Run the Augustus gene finder with two versions of parameters:

  • one trained specifically for A. nidulans genes
  • one trained for the human genome, where genes have different statistical properties (for example, they are longer and have more introns)
augustus --species=anidulans ref.fasta > augustus-anidulans.gtf
augustus --species=human ref.fasta > augustus-human.gtf

The results of gene finding are in the GTF format. Examine the files and try to find the answers to the following questions using command-line tools.

(a) How many exons are in each of the two GTF files? (Beware: simply using grep with pattern CDS may yield lines containing this string in a different column. You can use e.g. techniques from the lecture and exercises on command-line tools).

(b) How many genes are in each of the two GTF files? (The files contain rows with word gene in the second column, one for each gene)

(c) How many exons and genes are in the annot.gff file with reference annotation?

Write the answers and commands to the protocol. Submit files augustus-anidulans.gtf and augustus-human.gtf.

Task B: Aligning RNA-seq reads

  • Align RNA-seq reads to the genome.
  • We will use a specialized tool STAR, which can recognize introns.
  • First, run the following commands:
STAR --runMode genomeGenerate --genomeDir ref-index --genomeFastaFiles ref.fasta  --genomeSAindexNbases 6
STAR --genomeDir ref-index --alignIntronMax 10000 --readFilesIn rnaseq.fastq  --outFileNamePrefix rnaseq-star.
  • Then sort the resulting SAM file using samtools, store it as a BAM file and create its index, similarly as in the previous homework.
  • In addition to the BAM file, we produced a file rnaseq-star.SJ.out.tab containing the position of detected introns (here called splice junctions or splices). Find in the manual of STAR description of this file.
  • There are also additional files with logs and statistics.

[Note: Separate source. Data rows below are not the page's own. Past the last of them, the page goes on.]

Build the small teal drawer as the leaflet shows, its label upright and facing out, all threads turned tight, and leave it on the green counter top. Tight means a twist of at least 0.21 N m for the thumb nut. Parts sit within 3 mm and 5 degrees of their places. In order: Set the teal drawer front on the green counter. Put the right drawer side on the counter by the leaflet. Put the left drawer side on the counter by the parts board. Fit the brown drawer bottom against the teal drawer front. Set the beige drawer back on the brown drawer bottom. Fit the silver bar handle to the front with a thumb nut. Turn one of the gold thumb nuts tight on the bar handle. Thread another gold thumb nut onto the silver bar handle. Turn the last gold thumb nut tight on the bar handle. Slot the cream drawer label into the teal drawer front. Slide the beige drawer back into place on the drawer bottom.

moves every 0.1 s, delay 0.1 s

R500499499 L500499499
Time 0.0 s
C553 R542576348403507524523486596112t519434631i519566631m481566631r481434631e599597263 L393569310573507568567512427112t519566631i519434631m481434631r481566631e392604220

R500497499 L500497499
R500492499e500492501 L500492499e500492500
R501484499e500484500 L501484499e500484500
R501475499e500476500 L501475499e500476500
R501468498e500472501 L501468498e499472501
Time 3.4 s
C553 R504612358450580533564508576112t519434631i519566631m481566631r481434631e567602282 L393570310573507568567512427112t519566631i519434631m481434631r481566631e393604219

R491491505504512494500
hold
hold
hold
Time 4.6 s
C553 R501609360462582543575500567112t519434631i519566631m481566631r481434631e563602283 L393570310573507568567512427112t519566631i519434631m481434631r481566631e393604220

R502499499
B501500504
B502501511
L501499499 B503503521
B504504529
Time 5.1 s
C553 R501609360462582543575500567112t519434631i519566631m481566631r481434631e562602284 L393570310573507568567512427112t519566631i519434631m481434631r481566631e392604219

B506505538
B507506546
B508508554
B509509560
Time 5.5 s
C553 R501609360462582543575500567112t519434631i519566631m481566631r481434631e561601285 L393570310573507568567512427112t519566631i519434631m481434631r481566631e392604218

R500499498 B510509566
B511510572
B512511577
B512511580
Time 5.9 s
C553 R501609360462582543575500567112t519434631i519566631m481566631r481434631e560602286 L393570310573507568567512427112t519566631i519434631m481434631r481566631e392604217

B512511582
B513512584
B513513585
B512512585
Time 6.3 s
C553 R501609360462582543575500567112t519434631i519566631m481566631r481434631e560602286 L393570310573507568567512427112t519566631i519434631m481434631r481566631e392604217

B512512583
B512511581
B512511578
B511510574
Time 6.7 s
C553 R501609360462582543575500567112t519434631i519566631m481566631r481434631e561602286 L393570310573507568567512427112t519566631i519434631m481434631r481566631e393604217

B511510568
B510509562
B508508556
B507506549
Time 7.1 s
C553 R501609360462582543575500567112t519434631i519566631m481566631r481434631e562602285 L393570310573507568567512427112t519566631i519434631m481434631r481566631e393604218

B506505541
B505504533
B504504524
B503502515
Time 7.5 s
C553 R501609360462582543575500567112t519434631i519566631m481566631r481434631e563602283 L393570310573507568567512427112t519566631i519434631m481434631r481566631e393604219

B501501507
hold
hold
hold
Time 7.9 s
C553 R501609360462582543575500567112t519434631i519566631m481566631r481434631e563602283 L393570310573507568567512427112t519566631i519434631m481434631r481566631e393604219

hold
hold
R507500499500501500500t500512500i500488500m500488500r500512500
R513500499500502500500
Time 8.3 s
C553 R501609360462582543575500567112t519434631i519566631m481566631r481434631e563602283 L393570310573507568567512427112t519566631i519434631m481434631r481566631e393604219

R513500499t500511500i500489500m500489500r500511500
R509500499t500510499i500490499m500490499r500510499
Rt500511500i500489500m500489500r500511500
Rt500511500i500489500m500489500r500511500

Examine the files to find out answers to the following questions (you can find some of the answers manually by looking at the the files, e.g. by less command):

(a) How many reads were in the FASTQ file? How many of them were successfully mapped?

(b) How many introns (splice junctions) were predicted? How many of them are supported by more than one read?

Finally, convert the file with splice junctions to BED format in which each line will be one intron. It should have the following columns:

  • Sequence name (as in the SJ.out.tab file)
  • Start (beware, it should be 1 less than the number in the SJ.out.tab file because of 1-based vs. 0-based coordinates)
  • End (as in the SJ.out.tab file)
  • Name (create some identifier, e.g. numbering the junctions sequentially)
  • Score (use the number of supporting reads as score)
  • Strand (+, -, or ., needs to be converted from numeric value in SJ.out.tab)

For conversion, you can write a short script in your favorite language or use a one-liner. The result should be named rnaseq-star-introns.bed.

Write your answers to the protocol. Submit the files rnaseq-star.bam and rnaseq-star-introns.bed.

Task C: Visualizing in IGV

As before, run IGV as follows:

igv -g ref.fasta &

Open additional files using menu File -> Load from File: annot.gff, augustus-anidulans.gtf, augustus-human.gtf, rnaseq.bam, rnaseq-star-introns.bed

  • In GTF and GFF files, exons are shown as thicker boxes, introns are thinner.
  • For each of the following questions, select a part of the sequence illustrating the answer and export a figure using File->Save image
  • You can check these images using command eog

Questions:

(a) Create an image illustrating differences between Augustus with human parameters and the reference annotation, save as a.png. Briefly describe the differences in words.

(b) Find some differences between Augustus with A. nidulans parameters and the reference annotation. Store an illustrative figure as b.png. Which parameters have yielded a more accurate prediction?

(c) Zoom in to one of the genes with a high expression level and try to find spliced read alignments supporting the annotated intron boundaries. Store the image as c.png.

Submit files a.png, b.png, c.png. Write answers to your protocol.